Kiwis Come Home to Roost for SNP Growth Report
I HAVE a New Zealand friend staying this Christmas. They were something big in the NZ civil service for a long time, on the welfare and insurance side of things. It has been heartrending hearing my friend tell angrily of the destruction of New Zealand’s once universal and egalitarian social welfare system under the ideological hammer-blows of neo-liberalism.
Today a stunning 40,000 folk in NZ – individuals and whole families – are officially homeless, left to sleep literally in doorways or even forced to live in cars. In fact, NZ has the highest homeless rate in the entire group of OECD industrial countries, despite having a population of only five million. An estimated one per cent of the country has no permanent place to live.
Readers will remember that New Zealand’s economy is one of the models cited for emulation in Andrew Wilson’s “Sustainable” Growth Report for the SNP. Current NZ GDP growth is a zippy 2.8 per cent, with 3.8 per cent predicated for 2019. (That compared to 1.5 per cent in Scotland.)
But heck: if boosting GDP growth simply puts up house prices and dumps 40,000 people into the street, then there’s something deeply wrong with your economic model, Andrew.
Of course, Andrew will argue that once you have economic growth you can do good things with the proceeds. This is moonshine. The form an economy takes determines the distribution of income, the way workers are exploited and the type of goods available. New Zealand’s “economic miracle” is based on tourism and exporting food products to the rich Chinese middle class.
Result: 300,000 Kiwi children living below the poverty line and a profusion of local food banks. NZ children are going to bed hungry because the food the country produces is exported, so agribusiness can make a profit. The one follows from the other.
Meanwhile, SNP Deputy Leader Keith Brown promises to bring a new version of the Growth Report to the party’s spring conference. This sounds suspiciously like conference will be presented with a “take it” or “leave it” proposition.
December has been marked by massive turbulence in US and global stock markets. After reaching a peak in late September, both the US S&P 500 and the Dow Jones Industrial Average crashed by nearly a fifth, while the tech-heavy Nasdaq shed even more value. There has been a wee recovery since Christmas but essentially we are entering a bear market in 2019, driven by trade wars and rising interest rates.
Predicting market crashes is a mug’s game. We might see The Donald brow-beat the Fed, the US central bank, into reversing or freezing interest rises. We might see a temporary truce in the US-Chinese trade conflict. But the inevitable can’t be put off indefinitely.

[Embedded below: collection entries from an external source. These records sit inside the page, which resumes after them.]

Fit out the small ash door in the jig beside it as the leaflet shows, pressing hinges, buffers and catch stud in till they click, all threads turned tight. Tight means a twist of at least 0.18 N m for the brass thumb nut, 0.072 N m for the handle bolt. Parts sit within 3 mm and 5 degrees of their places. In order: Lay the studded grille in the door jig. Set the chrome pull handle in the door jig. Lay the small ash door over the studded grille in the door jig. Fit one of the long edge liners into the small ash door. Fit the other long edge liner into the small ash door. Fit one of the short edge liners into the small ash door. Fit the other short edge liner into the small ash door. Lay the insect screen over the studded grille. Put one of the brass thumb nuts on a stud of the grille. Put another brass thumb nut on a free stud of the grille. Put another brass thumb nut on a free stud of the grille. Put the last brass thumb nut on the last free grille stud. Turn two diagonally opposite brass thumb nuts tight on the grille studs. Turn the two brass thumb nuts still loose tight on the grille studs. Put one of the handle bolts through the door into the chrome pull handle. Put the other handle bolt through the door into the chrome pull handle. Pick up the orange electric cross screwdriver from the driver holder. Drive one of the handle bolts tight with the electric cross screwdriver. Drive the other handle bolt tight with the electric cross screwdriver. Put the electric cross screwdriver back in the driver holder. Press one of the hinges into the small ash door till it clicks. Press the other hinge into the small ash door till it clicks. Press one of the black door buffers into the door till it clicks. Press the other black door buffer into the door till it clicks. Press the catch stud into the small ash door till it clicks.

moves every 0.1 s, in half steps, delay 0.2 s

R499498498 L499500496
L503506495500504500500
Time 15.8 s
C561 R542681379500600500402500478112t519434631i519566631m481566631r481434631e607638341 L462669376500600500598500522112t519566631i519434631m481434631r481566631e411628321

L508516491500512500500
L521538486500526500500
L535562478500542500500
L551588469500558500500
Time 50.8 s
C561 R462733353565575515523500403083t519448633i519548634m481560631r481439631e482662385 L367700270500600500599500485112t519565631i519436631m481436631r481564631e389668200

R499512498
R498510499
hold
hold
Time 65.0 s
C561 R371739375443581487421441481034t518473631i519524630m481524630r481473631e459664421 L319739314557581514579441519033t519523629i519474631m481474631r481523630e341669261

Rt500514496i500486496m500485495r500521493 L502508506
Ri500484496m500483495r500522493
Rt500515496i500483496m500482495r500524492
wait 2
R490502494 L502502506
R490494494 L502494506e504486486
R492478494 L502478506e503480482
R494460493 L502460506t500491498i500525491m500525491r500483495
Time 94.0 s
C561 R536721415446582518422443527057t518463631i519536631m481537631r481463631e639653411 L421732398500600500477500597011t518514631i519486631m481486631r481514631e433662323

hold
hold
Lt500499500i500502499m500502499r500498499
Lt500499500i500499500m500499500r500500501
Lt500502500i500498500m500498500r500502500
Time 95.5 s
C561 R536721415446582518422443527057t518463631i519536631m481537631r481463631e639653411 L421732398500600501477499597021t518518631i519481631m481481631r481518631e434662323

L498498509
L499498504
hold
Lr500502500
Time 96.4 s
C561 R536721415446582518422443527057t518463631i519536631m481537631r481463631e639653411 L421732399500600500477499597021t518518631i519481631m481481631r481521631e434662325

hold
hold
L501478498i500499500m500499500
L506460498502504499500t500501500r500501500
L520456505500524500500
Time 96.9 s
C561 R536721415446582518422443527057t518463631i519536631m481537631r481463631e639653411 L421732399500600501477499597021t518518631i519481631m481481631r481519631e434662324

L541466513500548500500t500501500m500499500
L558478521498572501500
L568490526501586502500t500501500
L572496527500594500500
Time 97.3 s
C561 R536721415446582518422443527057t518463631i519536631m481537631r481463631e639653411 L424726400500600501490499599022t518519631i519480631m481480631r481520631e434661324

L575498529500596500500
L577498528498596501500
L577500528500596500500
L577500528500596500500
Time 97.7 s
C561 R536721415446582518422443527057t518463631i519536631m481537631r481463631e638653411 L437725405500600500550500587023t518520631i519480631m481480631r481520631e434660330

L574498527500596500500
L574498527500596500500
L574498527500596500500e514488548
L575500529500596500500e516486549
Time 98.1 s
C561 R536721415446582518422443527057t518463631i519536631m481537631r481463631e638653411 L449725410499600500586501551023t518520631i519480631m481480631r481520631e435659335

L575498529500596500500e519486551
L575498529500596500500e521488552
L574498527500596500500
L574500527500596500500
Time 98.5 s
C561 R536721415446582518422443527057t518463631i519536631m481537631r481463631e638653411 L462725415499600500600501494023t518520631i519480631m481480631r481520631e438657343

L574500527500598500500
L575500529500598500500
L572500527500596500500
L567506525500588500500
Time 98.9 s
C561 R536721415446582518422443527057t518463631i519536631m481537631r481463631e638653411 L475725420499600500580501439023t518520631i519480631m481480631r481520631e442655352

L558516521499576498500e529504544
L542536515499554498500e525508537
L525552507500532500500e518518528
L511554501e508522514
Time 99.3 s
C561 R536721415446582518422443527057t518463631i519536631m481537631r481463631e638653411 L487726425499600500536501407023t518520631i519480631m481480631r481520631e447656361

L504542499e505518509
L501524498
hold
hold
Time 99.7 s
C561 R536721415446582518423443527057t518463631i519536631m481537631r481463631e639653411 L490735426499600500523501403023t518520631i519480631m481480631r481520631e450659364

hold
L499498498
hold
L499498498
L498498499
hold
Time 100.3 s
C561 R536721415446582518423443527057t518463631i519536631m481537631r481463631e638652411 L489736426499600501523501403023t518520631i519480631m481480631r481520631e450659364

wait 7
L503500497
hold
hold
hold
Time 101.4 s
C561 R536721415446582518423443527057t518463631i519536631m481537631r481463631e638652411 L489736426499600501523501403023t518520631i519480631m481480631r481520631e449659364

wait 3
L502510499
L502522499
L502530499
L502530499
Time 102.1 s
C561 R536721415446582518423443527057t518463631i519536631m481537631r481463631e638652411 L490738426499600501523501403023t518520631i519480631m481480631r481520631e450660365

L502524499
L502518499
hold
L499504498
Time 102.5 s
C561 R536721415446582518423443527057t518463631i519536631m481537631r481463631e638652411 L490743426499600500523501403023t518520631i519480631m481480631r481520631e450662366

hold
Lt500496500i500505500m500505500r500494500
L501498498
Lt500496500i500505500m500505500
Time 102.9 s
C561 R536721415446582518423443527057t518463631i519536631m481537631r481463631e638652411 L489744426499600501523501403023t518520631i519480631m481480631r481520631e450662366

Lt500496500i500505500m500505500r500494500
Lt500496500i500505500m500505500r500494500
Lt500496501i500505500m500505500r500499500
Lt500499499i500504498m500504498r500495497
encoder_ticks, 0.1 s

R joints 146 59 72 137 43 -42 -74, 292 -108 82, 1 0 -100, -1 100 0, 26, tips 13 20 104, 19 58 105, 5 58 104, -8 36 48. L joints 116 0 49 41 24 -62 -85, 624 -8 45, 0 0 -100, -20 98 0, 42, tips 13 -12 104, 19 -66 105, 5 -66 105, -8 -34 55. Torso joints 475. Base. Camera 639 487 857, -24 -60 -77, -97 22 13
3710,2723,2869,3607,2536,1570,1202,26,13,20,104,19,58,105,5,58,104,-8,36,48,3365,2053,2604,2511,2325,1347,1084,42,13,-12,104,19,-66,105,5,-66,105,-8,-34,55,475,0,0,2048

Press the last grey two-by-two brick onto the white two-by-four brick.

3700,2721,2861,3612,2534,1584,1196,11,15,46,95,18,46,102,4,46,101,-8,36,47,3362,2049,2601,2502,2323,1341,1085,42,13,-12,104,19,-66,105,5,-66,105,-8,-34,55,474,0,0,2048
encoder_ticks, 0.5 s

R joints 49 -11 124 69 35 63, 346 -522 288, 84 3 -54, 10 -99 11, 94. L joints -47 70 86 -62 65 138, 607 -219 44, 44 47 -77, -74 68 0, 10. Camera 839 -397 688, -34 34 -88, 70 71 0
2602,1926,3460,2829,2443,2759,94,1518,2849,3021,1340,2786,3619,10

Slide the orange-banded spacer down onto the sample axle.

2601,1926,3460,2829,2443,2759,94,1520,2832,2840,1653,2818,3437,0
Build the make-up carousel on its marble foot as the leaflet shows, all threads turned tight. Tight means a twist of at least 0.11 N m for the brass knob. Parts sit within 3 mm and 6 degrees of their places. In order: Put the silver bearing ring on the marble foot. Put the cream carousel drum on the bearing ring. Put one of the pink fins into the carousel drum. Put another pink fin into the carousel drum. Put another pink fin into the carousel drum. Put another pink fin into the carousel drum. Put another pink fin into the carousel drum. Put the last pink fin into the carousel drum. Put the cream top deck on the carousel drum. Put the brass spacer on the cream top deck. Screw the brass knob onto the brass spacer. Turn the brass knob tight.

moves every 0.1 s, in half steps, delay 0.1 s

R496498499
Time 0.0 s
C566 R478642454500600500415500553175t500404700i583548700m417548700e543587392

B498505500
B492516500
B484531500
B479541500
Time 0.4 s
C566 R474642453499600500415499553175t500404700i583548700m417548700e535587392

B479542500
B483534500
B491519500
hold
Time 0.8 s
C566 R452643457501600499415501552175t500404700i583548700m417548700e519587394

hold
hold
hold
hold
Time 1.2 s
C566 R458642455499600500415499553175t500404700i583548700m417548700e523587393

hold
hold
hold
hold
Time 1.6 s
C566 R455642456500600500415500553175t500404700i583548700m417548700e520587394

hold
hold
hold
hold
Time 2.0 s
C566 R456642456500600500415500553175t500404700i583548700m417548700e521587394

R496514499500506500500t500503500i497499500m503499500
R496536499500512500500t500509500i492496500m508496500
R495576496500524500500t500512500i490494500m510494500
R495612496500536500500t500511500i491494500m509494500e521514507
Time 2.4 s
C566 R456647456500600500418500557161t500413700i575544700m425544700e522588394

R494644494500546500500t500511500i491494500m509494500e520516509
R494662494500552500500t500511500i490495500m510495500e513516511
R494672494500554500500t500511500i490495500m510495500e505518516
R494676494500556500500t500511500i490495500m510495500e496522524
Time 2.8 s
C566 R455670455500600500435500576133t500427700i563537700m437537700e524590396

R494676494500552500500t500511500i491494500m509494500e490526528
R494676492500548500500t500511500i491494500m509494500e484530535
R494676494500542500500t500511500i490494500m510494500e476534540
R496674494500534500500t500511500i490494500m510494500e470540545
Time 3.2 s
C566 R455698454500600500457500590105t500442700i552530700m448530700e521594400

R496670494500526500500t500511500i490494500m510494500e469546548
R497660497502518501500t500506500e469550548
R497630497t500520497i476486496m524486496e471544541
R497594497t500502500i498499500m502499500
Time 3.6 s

Competition forces capitalist investors to invest too much and produce too much for the market. Eventually there is more to buy than consumers can digest, even with liberal credit. But once interest rates normalise, the credit carousel shudders to a halt, and unsold goods pile up. We are nearing that point in the global economy.
One bellwether is the housing market. The US housing market is already decelerating and will flatline in 2019. In the UK, in the past two years, house sale activity has declined, led by London. For the record, only Scotland is bucking the trend, with average house prices at their highest ever level. The average house price in Scotland is now £184,569 – up 5.5 per cent year-on-year.
SEEING THE HIGH TECH LIGHT
The abrupt closure of US high tech Kaiam’s manufacturing plant in Livingston remains a mystery worthy of Agatha Christie. This privately-owned maker of optical widgets for big server farms swallowed £850,000 of Scottish taxpayer’s cash in 2014 – a grant to relocate production from China. Why it made commercial sense to shift from China (with its massive economies of scale) to Scotland was never explained, unless it was the Scottish Enterprise bribe.
Kaiam makes so-called Photonic Integrated Circuits (PICs) which enable various other techy bits to be linked up. The market for PICs is booming and expected to surge by a quarter in the next few years. So what’s the problem? First, Kaiam is a small player in a big market dominated by big, cash-rich sharks like Infinera (funded by Goldman Sachs), Mellanox, Luxtera, Finisar (an Apple partner), NeoPhotonics, and Broadcom. Second, the sector is being driven by huge research investments in the US and Asia, and there is no way Kaiam can compete.
Last year, Kaimam accepted a big cash injection from Compound Photonics (CP) of Newton Aycliffe, with CP becoming a “substantial shareholder”. Possibly Kaiam was short of cash in an industry that burns R&D money. Kaiam’s units are air-freighted to California for incorporation into stuff made by the big MACOM company, which leaves it vulnerable to being replaced by other suppliers.
Lesson to new Scottish National Investment Bank: it’s always worth taking a punt, so it’s no disgrace if an investment goes sour. But please – PLEASE! – in future will you take an equity stake and not just offer grants.